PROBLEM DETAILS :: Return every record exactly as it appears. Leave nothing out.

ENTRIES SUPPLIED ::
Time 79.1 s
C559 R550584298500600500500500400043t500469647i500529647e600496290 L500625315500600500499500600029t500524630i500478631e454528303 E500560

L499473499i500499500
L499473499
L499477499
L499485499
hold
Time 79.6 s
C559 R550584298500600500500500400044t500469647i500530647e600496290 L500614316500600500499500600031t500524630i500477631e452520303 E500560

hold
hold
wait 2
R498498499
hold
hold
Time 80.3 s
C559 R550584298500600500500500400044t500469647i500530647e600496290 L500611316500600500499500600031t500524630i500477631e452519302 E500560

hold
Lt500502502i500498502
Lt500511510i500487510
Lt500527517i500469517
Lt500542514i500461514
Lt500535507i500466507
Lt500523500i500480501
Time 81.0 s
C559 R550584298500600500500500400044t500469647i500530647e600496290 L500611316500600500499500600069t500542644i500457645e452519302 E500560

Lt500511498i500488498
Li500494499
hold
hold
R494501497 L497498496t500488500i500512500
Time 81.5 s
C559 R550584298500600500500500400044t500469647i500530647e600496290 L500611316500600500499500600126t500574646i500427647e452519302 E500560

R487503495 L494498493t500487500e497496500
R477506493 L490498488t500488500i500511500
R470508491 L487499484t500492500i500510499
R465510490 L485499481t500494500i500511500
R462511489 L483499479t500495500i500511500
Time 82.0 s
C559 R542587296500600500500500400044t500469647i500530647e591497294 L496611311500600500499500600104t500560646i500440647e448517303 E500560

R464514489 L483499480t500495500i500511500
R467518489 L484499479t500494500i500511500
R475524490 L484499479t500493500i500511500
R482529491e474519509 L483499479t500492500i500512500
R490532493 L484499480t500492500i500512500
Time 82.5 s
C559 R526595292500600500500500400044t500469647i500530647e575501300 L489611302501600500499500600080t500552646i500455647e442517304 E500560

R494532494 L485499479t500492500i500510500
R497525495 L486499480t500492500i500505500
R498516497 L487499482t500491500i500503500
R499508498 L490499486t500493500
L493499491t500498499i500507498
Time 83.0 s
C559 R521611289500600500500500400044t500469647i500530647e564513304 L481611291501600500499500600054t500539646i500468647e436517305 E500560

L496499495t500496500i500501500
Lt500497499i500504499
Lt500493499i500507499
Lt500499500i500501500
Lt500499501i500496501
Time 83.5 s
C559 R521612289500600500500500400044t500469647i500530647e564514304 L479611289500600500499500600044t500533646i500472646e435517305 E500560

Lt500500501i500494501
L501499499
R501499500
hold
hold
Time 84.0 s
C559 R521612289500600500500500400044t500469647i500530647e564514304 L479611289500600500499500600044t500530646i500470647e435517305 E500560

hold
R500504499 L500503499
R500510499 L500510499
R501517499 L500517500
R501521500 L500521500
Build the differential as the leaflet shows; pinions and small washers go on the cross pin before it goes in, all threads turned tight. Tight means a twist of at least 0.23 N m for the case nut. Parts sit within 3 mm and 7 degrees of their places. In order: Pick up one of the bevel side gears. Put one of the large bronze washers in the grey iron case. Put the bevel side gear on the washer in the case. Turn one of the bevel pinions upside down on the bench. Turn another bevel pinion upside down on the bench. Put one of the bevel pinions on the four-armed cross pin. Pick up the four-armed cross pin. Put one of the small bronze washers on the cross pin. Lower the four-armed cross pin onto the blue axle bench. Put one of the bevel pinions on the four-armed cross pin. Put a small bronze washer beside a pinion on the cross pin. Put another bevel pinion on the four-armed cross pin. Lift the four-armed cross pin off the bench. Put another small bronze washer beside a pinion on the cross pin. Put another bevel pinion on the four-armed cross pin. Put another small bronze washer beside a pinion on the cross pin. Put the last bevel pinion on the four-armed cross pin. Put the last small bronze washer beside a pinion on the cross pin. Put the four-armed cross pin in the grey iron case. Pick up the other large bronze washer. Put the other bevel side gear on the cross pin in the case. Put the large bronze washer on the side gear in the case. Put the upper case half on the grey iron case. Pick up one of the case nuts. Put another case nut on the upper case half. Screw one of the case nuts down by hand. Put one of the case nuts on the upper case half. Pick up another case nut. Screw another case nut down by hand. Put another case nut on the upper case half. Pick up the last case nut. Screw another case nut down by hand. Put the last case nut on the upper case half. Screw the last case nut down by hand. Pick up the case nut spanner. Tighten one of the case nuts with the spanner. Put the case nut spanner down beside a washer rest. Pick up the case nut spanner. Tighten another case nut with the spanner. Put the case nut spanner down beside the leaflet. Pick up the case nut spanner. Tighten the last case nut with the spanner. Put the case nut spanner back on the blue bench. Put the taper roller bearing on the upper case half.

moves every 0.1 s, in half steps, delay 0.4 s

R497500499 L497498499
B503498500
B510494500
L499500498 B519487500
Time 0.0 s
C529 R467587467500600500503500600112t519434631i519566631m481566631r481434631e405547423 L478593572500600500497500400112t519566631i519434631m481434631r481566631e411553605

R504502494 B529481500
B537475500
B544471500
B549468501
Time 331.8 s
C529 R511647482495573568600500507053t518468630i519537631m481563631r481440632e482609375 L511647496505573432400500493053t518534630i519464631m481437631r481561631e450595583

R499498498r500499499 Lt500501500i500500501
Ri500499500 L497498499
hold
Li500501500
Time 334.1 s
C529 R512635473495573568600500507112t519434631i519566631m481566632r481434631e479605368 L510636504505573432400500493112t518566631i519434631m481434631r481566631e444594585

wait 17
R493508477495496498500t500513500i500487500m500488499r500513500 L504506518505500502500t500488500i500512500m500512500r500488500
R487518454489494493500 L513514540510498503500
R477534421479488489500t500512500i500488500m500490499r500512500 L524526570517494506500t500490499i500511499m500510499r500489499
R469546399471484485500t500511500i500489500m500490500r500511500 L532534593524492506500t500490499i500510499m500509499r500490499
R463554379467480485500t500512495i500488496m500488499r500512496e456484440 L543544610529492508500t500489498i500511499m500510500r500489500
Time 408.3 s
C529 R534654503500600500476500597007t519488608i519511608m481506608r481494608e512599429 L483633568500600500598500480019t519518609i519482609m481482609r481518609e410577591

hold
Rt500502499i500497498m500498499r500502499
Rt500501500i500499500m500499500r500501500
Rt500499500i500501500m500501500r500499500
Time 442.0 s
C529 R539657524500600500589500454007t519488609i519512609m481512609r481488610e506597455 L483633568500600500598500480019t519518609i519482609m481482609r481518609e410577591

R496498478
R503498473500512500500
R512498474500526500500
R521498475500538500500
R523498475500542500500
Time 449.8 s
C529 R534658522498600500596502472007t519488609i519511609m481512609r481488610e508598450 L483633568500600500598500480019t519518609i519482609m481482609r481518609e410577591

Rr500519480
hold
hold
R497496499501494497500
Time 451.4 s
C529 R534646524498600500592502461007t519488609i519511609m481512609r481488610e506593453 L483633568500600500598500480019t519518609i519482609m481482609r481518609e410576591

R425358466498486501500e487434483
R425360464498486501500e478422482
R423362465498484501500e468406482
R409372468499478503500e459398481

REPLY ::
Time 79.1 s
C559 R550584298500600500500500400043t500469647i500529647e600496290 L500625315500600500499500600029t500524630i500478631e454528303 E500560

L499473499i500499500
L499473499
L499477499
L499485499
hold
Time 79.6 s
C559 R550584298500600500500500400044t500469647i500530647e600496290 L500614316500600500499500600031t500524630i500477631e452520303 E500560

hold
hold
wait 2
R498498499
hold
hold
Time 80.3 s
C559 R550584298500600500500500400044t500469647i500530647e600496290 L500611316500600500499500600031t500524630i500477631e452519302 E500560

hold
Lt500502502i500498502
Lt500511510i500487510
Lt500527517i500469517
Lt500542514i500461514
Lt500535507i500466507
Lt500523500i500480501
Time 81.0 s
C559 R550584298500600500500500400044t500469647i500530647e600496290 L500611316500600500499500600069t500542644i500457645e452519302 E500560

Lt500511498i500488498
Li500494499
hold
hold
R494501497 L497498496t500488500i500512500
Time 81.5 s
C559 R550584298500600500500500400044t500469647i500530647e600496290 L500611316500600500499500600126t500574646i500427647e452519302 E500560

R487503495 L494498493t500487500e497496500
R477506493 L490498488t500488500i500511500
R470508491 L487499484t500492500i500510499
R465510490 L485499481t500494500i500511500
R462511489 L483499479t500495500i500511500
Time 82.0 s
C559 R542587296500600500500500400044t500469647i500530647e591497294 L496611311500600500499500600104t500560646i500440647e448517303 E500560

R464514489 L483499480t500495500i500511500
R467518489 L484499479t500494500i500511500
R475524490 L484499479t500493500i500511500
R482529491e474519509 L483499479t500492500i500512500
R490532493 L484499480t500492500i500512500
Time 82.5 s
C559 R526595292500600500500500400044t500469647i500530647e575501300 L489611302501600500499500600080t500552646i500455647e442517304 E500560

R494532494 L485499479t500492500i500510500
R497525495 L486499480t500492500i500505500
R498516497 L487499482t500491500i500503500
R499508498 L490499486t500493500
L493499491t500498499i500507498
Time 83.0 s
C559 R521611289500600500500500400044t500469647i500530647e564513304 L481611291501600500499500600054t500539646i500468647e436517305 E500560

L496499495t500496500i500501500
Lt500497499i500504499
Lt500493499i500507499
Lt500499500i500501500
Lt500499501i500496501
Time 83.5 s
C559 R521612289500600500500500400044t500469647i500530647e564514304 L479611289500600500499500600044t500533646i500472646e435517305 E500560

Lt500500501i500494501
L501499499
R501499500
hold
hold
Time 84.0 s
C559 R521612289500600500500500400044t500469647i500530647e564514304 L479611289500600500499500600044t500530646i500470647e435517305 E500560

hold
R500504499 L500503499
R500510499 L500510499
R501517499 L500517500
R501521500 L500521500
Build the differential as the leaflet shows; pinions and small washers go on the cross pin before it goes in, all threads turned tight. Tight means a twist of at least 0.23 N m for the case nut. Parts sit within 3 mm and 7 degrees of their places. In order: Pick up one of the bevel side gears. Put one of the large bronze washers in the grey iron case. Put the bevel side gear on the washer in the case. Turn one of the bevel pinions upside down on the bench. Turn another bevel pinion upside down on the bench. Put one of the bevel pinions on the four-armed cross pin. Pick up the four-armed cross pin. Put one of the small bronze washers on the cross pin. Lower the four-armed cross pin onto the blue axle bench. Put one of the bevel pinions on the four-armed cross pin. Put a small bronze washer beside a pinion on the cross pin. Put another bevel pinion on the four-armed cross pin. Lift the four-armed cross pin off the bench. Put another small bronze washer beside a pinion on the cross pin. Put another bevel pinion on the four-armed cross pin. Put another small bronze washer beside a pinion on the cross pin. Put the last bevel pinion on the four-armed cross pin. Put the last small bronze washer beside a pinion on the cross pin. Put the four-armed cross pin in the grey iron case. Pick up the other large bronze washer. Put the other bevel side gear on the cross pin in the case. Put the large bronze washer on the side gear in the case. Put the upper case half on the grey iron case. Pick up one of the case nuts. Put another case nut on the upper case half. Screw one of the case nuts down by hand. Put one of the case nuts on the upper case half. Pick up another case nut. Screw another case nut down by hand. Put another case nut on the upper case half. Pick up the last case nut. Screw another case nut down by hand. Put the last case nut on the upper case half. Screw the last case nut down by hand. Pick up the case nut spanner. Tighten one of the case nuts with the spanner. Put the case nut spanner down beside a washer rest. Pick up the case nut spanner. Tighten another case nut with the spanner. Put the case nut spanner down beside the leaflet. Pick up the case nut spanner. Tighten the last case nut with the spanner. Put the case nut spanner back on the blue bench. Put the taper roller bearing on the upper case half.

moves every 0.1 s, in half steps, delay 0.4 s

R497500499 L497498499
B503498500
B510494500
L499500498 B519487500
Time 0.0 s
C529 R467587467500600500503500600112t519434631i519566631m481566631r481434631e405547423 L478593572500600500497500400112t519566631i519434631m481434631r481566631e411553605

R504502494 B529481500
B537475500
B544471500
B549468501
Time 331.8 s
C529 R511647482495573568600500507053t518468630i519537631m481563631r481440632e482609375 L511647496505573432400500493053t518534630i519464631m481437631r481561631e450595583

R499498498r500499499 Lt500501500i500500501
Ri500499500 L497498499
hold
Li500501500
Time 334.1 s
C529 R512635473495573568600500507112t519434631i519566631m481566632r481434631e479605368 L510636504505573432400500493112t518566631i519434631m481434631r481566631e444594585

wait 17
R493508477495496498500t500513500i500487500m500488499r500513500 L504506518505500502500t500488500i500512500m500512500r500488500
R487518454489494493500 L513514540510498503500
R477534421479488489500t500512500i500488500m500490499r500512500 L524526570517494506500t500490499i500511499m500510499r500489499
R469546399471484485500t500511500i500489500m500490500r500511500 L532534593524492506500t500490499i500510499m500509499r500490499
R463554379467480485500t500512495i500488496m500488499r500512496e456484440 L543544610529492508500t500489498i500511499m500510500r500489500
Time 408.3 s
C529 R534654503500600500476500597007t519488608i519511608m481506608r481494608e512599429 L483633568500600500598500480019t519518609i519482609m481482609r481518609e410577591

hold
Rt500502499i500497498m500498499r500502499
Rt500501500i500499500m500499500r500501500
Rt500499500i500501500m500501500r500499500
Time 442.0 s
C529 R539657524500600500589500454007t519488609i519512609m481512609r481488610e506597455 L483633568500600500598500480019t519518609i519482609m481482609r481518609e410577591

R496498478
R503498473500512500500
R512498474500526500500
R521498475500538500500
R523498475500542500500
Time 449.8 s
C529 R534658522498600500596502472007t519488609i519511609m481512609r481488610e508598450 L483633568500600500598500480019t519518609i519482609m481482609r481518609e410577591

Rr500519480
hold
hold
R497496499501494497500
Time 451.4 s
C529 R534646524498600500592502461007t519488609i519511609m481512609r481488610e506593453 L483633568500600500598500480019t519518609i519482609m481482609r481518609e410576591

R425358466498486501500e487434483
R425360464498486501500e478422482
R423362465498484501500e468406482
R409372468499478503500e459398481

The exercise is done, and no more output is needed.